而跟著跳過來的幾個水軍軍官也跟著跪拜,不過他們喊的是:「濱海家家臣,參見大殿。」

「免禮。」康斯也好長一段時間沒有接受這種特別的跪拜禮節了,看到這,愣了一下後才下意識的擺手笑道:「凱海,這濱海就是你的姓氏嗎?」

本來擺出一副滿臉激動、眼淚汪汪,準備好好向眾人展示一下自己這個家臣對主公眷戀之情的凱海,被康斯的問話搞得一愣,醞釀許久的感情爆發不出來,只好忙收起眼淚。

凱海趕緊擠出一個羞澀神情,扭捏的說道:「主公,臣常年在海上,所以就想了這個姓氏,未經主公同意就擅自使用,請主公恕罪。」

康斯好歹在飛渡半島上待了近一年,很清楚這些制度,不由笑道:「成為武士就能擁有姓氏,這是慣例,沒什麼恕罪不恕罪的。」

「是是。」凱海忙不迭點頭,接著一臉巴結的說道:「主公,移駕戰船吧?這樣我們可以快速回到城內,其他大人早就在等待主公的駕臨了。

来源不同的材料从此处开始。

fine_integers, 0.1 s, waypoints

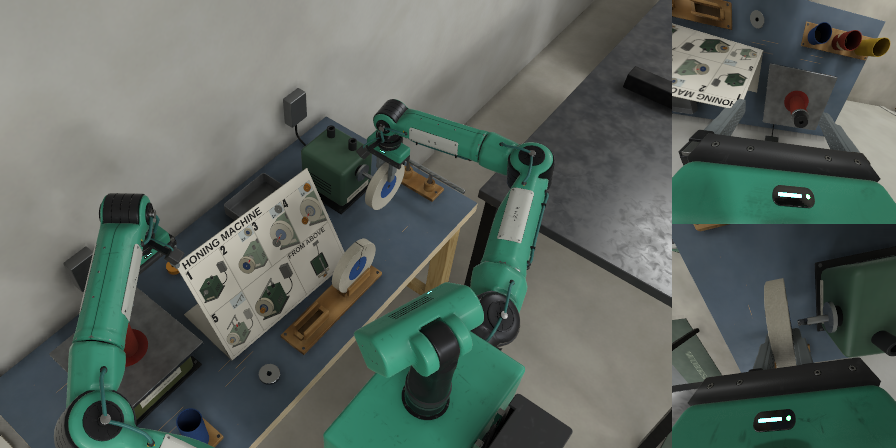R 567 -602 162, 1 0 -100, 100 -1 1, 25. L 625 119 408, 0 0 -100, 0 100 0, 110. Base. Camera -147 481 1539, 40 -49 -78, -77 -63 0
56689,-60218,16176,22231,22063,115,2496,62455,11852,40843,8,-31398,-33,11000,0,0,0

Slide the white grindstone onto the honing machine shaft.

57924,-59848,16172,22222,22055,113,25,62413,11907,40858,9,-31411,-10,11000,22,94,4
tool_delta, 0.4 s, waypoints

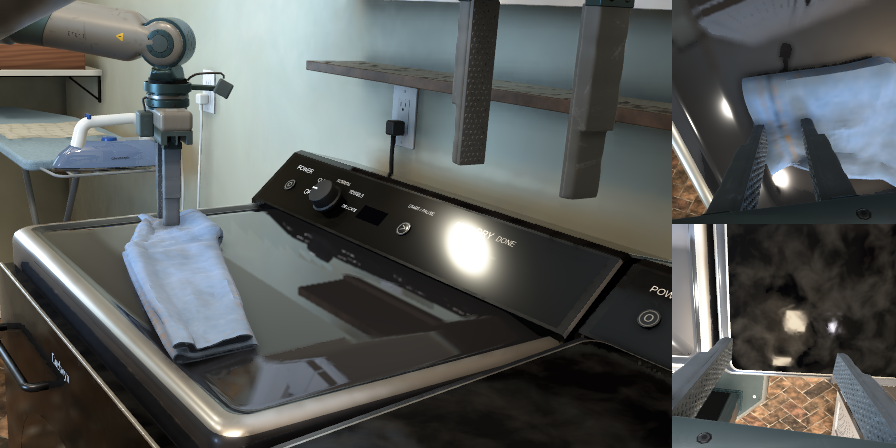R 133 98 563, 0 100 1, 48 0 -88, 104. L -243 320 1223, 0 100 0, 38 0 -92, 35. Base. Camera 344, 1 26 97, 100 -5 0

」

對這個提議,康斯當然認同,單單那些子民換船乘坐就不知道需要多長時間,自己待在這裡根本沒有用處,那些手下會把事情辦得妥當的。於是點點頭,帶著一行人上了清月城水軍總長的旗艦。

康斯一登船,水軍總長旗幟落到第二位置,頂替這面旗幟的是一面漂亮巨大的雷字旗幟,看到這旗幟,其他戰船立刻把旗艦團團護衛,要知道他們的衣食父母就在這艘船上,不小心侍候能行嗎?